Depuis le 1er octobre, début de l’année budgétaire aux Etats-Unis, le déficit des comptes publics a atteint 80,7 milliards de dollars (60 milliards d’euros). L’annonce faite par le gouvernement de George W. Bush d’éliminer le déficit du budget fédéral en 2012 semble "un minimum compte tenu des pressions démographiques qui menacent la prospérité future du pays", remarque l’OCDE.

AMÉLIORER LE SYSTÈME ÉDUCATIF

Alors que la croissance de la population active ralentit à mesure que les Américains vieillissent et que les taux d’activité de certaines catégories plafonnent, "l’économie sera de plus en plus tributaire des gains de productivité" pour maintenir sa croissance, explique le rapport. Une des pistes pouvant permettre de générer de tels gains serait de réduire les "aides à l’agriculture qui faussent les échanges", allusion aux subventions accordées aux fermiers américains pour faciliter les exportations de leurs produits.

Pour se procurer de nouvelles recettes, l’OCDE suggère d’élargir les bases d’imposition, plutôt que de baisser les impôts, et d’envisager un transfert de la fiscalité directe à une fiscalité indirecte sur la consommation via une taxe nationale sur les ventes ou la valeur ajoutée. Elle préconise aussi de réduire les revenus d’inactivité et de décourager les retraites anticipées, en relevant l’âge de la retraite à taux plein.
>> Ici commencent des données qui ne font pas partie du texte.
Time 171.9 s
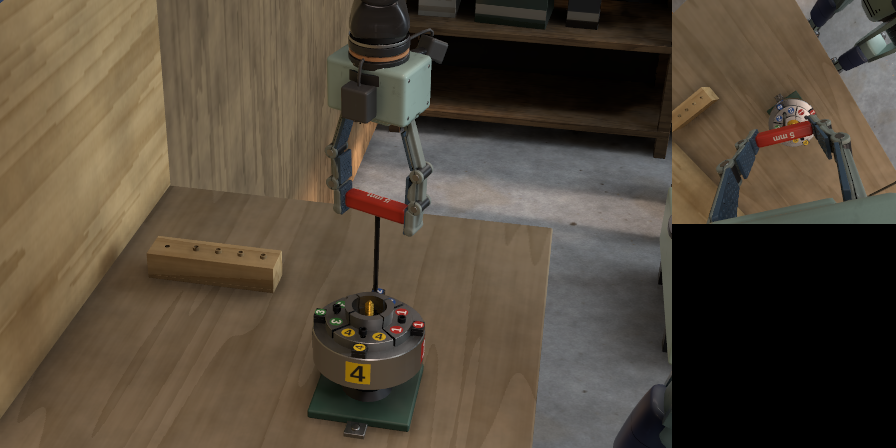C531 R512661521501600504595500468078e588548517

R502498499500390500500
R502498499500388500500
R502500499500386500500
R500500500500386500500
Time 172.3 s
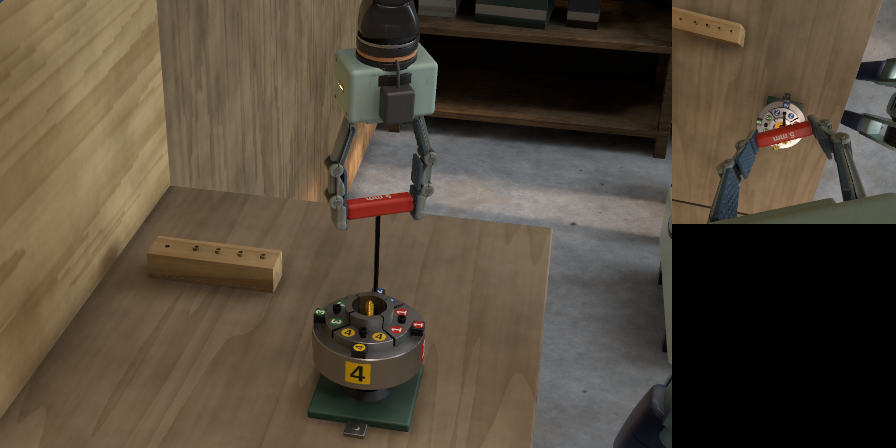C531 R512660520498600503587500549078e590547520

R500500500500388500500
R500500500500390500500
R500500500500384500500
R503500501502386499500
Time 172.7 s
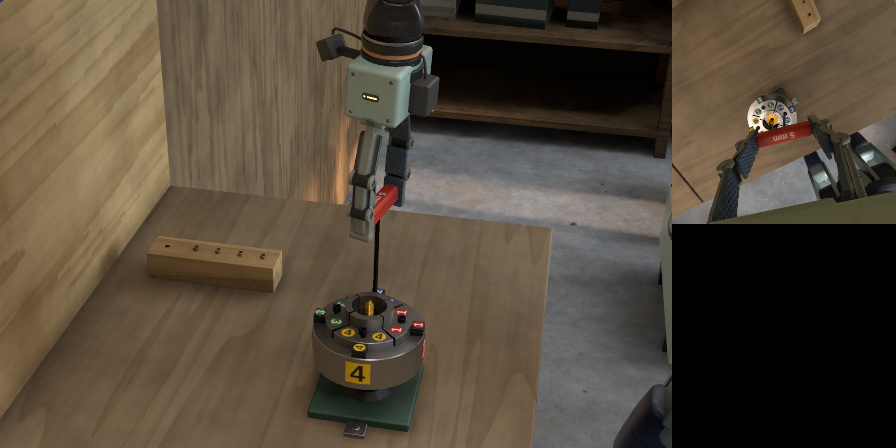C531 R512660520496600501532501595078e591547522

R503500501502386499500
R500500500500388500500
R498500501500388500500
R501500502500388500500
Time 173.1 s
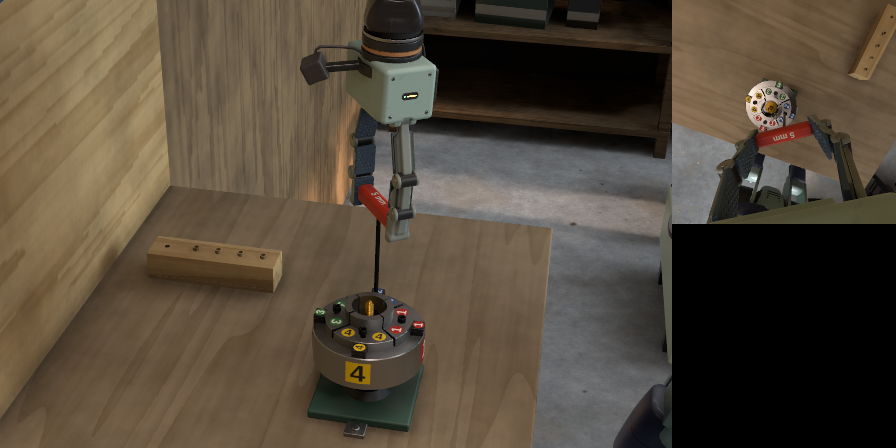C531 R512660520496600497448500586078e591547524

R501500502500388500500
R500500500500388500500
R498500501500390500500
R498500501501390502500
Certains avantages fiscaux aux effets pervers devront être supprimés. "Il faudrait remplacer la déductibilité des intérêts des prêts hypothécaires par un crédit d’impôt ouvert à tous les propriétaires" afin d’éviter un "excès de consommation de logement".

De plus, pour protéger les travailleurs les moins qualifiés des effets "secondaires négatifs d’un changement technologique et d’une mondialisation", l’OCDE propose de développer les dispositifs de couverture sociale et d’aide à la réinsertion, notamment les garanties de salaire et l’assurance-maladie. Sans oublier d’améliorer le système éducatif, compte tenu du rôle joué par les différences de qualification dans les inégalités.